Too bad that conversation wasn't over the phone.

Sunday, June 09, 2013

About that time with the sheep...

Like many of you (I hope), I am not surprised, but mad as hell that this administration, in a move undistinguished from the last one, feels the need to spy on tens of millions of us.

Don't tell me this is to prevent terrorism. Tens of millions of peoples' calls need to be monitored? Really? Tens of millions of us are a threat?

This is so fucking big brother it's right out of an unwritten Orwellian novel.

Anyhow, like so many other things, I can't fix it, so I have to come up with something funny.
So although my first thought on reading about this program (the existence of which was previously denied) was, "What the fuck!" my second one was, "I need to start coming up with some really appalling and weird stuff in case my calls are ever, say, recorded."

Say, about the time with the sheep...or my strange new fetish involving jelly beans and toe-sucking (OK not really), perhaps.

Do you have any suggestions? Just so we give them a good time.

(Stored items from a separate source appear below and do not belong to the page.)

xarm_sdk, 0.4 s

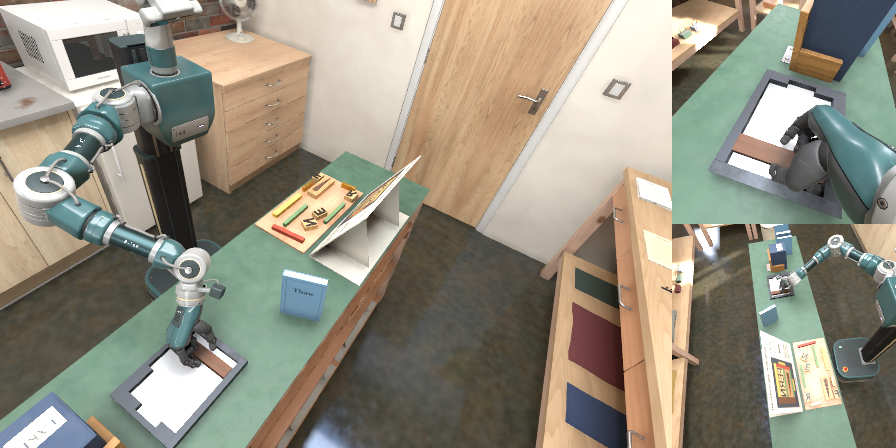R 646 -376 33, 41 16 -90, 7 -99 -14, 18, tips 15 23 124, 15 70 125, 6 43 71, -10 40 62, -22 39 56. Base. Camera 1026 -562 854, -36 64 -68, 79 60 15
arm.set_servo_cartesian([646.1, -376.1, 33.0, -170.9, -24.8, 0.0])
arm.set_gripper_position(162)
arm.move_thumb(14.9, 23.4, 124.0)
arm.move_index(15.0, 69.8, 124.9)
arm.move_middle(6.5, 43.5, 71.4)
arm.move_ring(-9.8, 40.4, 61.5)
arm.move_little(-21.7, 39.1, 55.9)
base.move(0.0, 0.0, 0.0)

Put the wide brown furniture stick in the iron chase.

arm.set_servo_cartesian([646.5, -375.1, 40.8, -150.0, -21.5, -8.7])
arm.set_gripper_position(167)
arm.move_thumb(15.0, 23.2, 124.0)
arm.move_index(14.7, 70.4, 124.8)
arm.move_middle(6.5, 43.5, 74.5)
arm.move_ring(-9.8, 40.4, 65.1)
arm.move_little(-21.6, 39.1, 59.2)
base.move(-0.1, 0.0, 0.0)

If they don't actually record the conversations, maybe I'll have to seek out some esoteric phone numbers to appear on the records. I have tons of unused minutes at the end of every billing cycle. The human/sea urchin love society? The joy of befriending fire ants? How to create condoms from Dum-dum wrappers?

Now if you will excuse me, I'm going to go call my new best friends. Let me know if you have other ideas too!

Tuesday, June 04, 2013

Of spilled mochas and the IRS

This is my rant of the moment. Bear with me. It's nothing life-threatening, and I apologize for being out of sorts, but it's still irritating.

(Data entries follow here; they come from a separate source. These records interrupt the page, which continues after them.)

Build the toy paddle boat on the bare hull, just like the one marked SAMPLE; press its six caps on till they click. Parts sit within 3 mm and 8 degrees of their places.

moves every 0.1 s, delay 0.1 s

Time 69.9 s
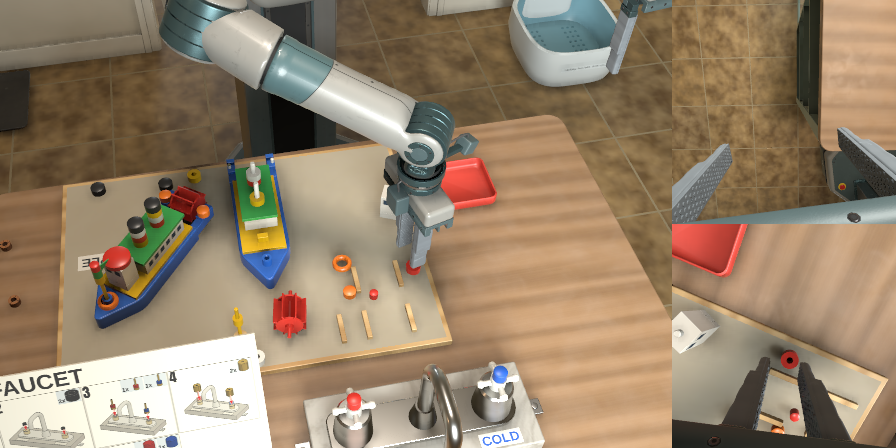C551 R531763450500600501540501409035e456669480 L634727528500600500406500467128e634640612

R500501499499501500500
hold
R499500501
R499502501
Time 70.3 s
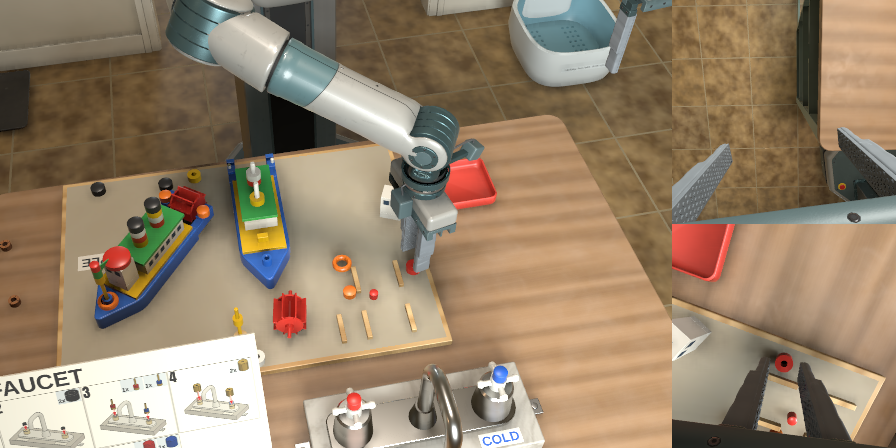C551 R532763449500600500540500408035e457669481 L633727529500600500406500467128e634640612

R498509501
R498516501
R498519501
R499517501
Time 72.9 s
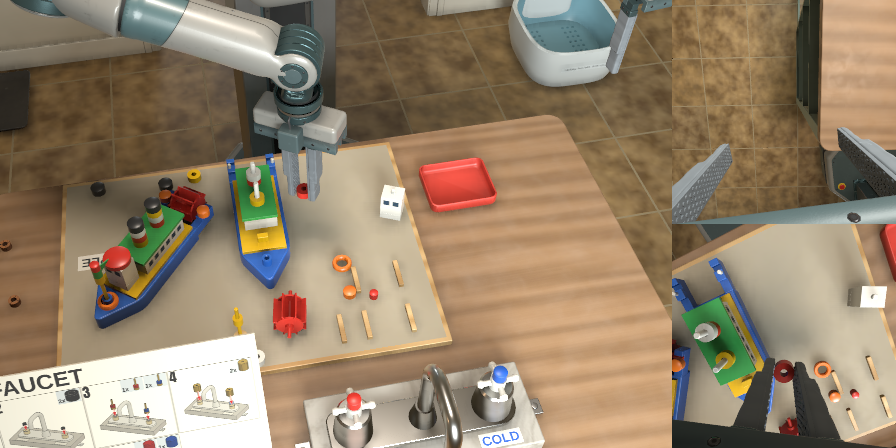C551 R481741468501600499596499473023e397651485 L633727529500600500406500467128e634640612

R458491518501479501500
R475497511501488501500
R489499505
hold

So this is what you do this week if you are me:

1. Pick up your coffee 3/4 of the way to work (11 miles in thick traffic) and find out, the hard way, that the coffee drive through didn't put on the lid all the way. Get mocha all over your beige skirt. Call your boss and tell him you need to go home and change. Hear your boss laugh and say OK, as long as you send pictures of the mess.

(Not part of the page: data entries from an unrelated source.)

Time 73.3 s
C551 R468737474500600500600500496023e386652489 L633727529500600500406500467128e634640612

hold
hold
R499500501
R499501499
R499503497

2. Spend time agonizing over a letter from the IRS that says they haven't received your tax payment, which you made 2 months ago. Spend lots - and LOTS - of time on hold (total of more than an hour) on multiple calls, after going through literally a dozen menus to get a live person, and on the first of these calls, have your cell phone drop the call after the agent tells you everything is OK and you don't owe and you can disregard the notice. Call back just in case and their computer systems are down. Call back again just in case, and find out that the guy didn't finalize fixing the ridiculous glitch (more on that in a moment) even after he said he did "because the call is lost."

About as helpful as...

And the explanation? "The payment was applied to your husband's account, and you are listed as the main account holder."

Account? Like a drug store? We filed jointly, paid jointly, and then jointly received a bill saying we owed what we had already paid. Both of our names. On. Everything.

Somehow, even though we paid, and his "account" got credited, both of us still officially owed, until they unfucked it. I hope.

Does this sound like bullshit or a computer glitch to you? Or both?

3. Have the database that your national organization uses be about as useful as a condom with holes in it. Call the head of a national program and ask, "Who do I have to screw to get an accurate database?!"

4. Have one of your colleagues refuse to attend your meeting or send her staff because another one is going to be there. I thought we had finished kindergarten?

And it's not even Monday!

I am just tired as fuck after all of this, as ridiculous as that sounds. How's your week going?